After five years of above-average growth, the global economy has lately been facing significant downside risks. The extent of the fallout from deepening troubles in the credit markets remains unknown, despite the coordinated effort of central banks to bring an end to the turmoil and normalise credit conditions. Consequently, economists now expect higher uncertainty and tighter financial conditions to slow the pace of global growth in the remainder of this fiscal. The all-time- high crude oil prices (near US$ 80 per barrel) may further accelerate the process. Infact, a more pronounced correction in the US economy is likely to have a repercussion on the rest of the world. Albeit the fact that the global economy has come to stand on stronger structural pillars, the growth trajectory is still highly dependent on the US economy.

How is India poised?
India's exposure to the global trade cycle is one of the lowest in the Asian region and therefore the impact of slower foreign trade is likely to be one of the lowest. The export to GDP ratio was relatively low at 21.8% in 2006 compared to the average of 60.1% for the rest of Asia excluding Japan. While the US slowdown will add to the pressure of the overall growth slowdown underway in India, given that elections are due in the coming fiscal, India's policymakers will keep a close watch on the inflation risks. While the Reserve Bank of India's (RBI) restrictive monetary policy will offer limited support in the initial phase of the slowdown, if the government continues to comply with the fiscal deficit targets (specified in the Fiscal Responsibility and Budget Management Act), there will be limited scope to pursue an expansionary fiscal policy. In terms of trade linkages in the Asian region, the impact of a slowdown in the US will be more severe for economies like Singapore and Malaysia, for which, the US still remains the key export destination accounting for about 10% to 20% of the export share.

The soft spots...
Delinquency levels of banks: Monetary tightening in the last 12 months has lifted banks' lending rates significantly. Despite the recent 0.5% cut in the mortgage-lending rates, they continue to rein nearly 4% above the bottom (close to 2001 levels). Similarly, the steep interest rates on personal loans and credit cards have begun to erode the asset quality of banks. The NPA levels of Indian banks have risen by 0.5% to 1% in the past 6 months. Any unexpected aftershock of the global credit turmoil can only worsen the situation.

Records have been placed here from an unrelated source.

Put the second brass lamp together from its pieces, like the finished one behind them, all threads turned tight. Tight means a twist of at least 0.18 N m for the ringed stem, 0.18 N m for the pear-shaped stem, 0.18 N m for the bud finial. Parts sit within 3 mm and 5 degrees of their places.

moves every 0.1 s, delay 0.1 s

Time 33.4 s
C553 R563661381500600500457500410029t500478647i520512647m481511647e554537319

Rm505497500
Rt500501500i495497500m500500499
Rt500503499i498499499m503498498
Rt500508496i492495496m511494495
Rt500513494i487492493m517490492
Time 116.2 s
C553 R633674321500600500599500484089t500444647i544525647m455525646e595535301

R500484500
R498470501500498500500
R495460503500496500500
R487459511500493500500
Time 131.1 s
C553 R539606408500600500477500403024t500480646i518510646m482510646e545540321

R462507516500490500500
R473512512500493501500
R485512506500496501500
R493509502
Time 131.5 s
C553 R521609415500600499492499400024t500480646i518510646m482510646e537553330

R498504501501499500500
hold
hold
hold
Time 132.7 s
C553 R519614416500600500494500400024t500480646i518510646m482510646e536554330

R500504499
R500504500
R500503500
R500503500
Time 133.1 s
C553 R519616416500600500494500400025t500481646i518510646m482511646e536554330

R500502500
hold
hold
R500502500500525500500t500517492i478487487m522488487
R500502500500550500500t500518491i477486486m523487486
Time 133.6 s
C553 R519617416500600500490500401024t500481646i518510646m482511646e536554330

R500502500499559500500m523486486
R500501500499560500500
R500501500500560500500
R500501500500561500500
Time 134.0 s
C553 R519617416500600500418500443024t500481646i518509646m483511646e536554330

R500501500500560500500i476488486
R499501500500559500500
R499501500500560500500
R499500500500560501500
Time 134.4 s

Outsourced businesses: Even as goods export growth may suffer, the export of services does not seem likely to be materially impacted. Despite the economic slowdown, outsourcing to cheaper destinations is likely to continue. Moreover, the share of outsourcing in overall revenues of the IT industry stands at merely 1%. However, in the medium term, the low IT spending budgets of the global heavyweights, especially the ones in the mortgage lending and BFS (banking and financial services) businesses, may have a detrimental impact.

Capital inflows: Over the last 3 to 4 years, India's growth acceleration has benefited more from the globalisation of capital markets than from the globalisation of trade. The higher risk-appetite of global investors, thanks to the prevalence of relatively higher interest rates in the emerging markets and strong credit-driven industrial growth, has led to the heavy liquidity generated from global capital inflows. In this context, we believe that another key concern for India's growth outlook will be a potential turbulence in US financial markets and its impact on capital inflows into India in the medium term.

Without disregarding the fact that even a softer landing of the US economy implies a high probability of the economic slowdown spilling over into Asian and Indian financial markets, we do not envisage the same to potentially derail the domestic growth momentum. While the high base effect of the last two years, be it in terms of GDP growth, credit growth or consumption growth is destined to pass through the cyclical trough, a smoother and quick recovery is certain. The long-term story therefore remains intact!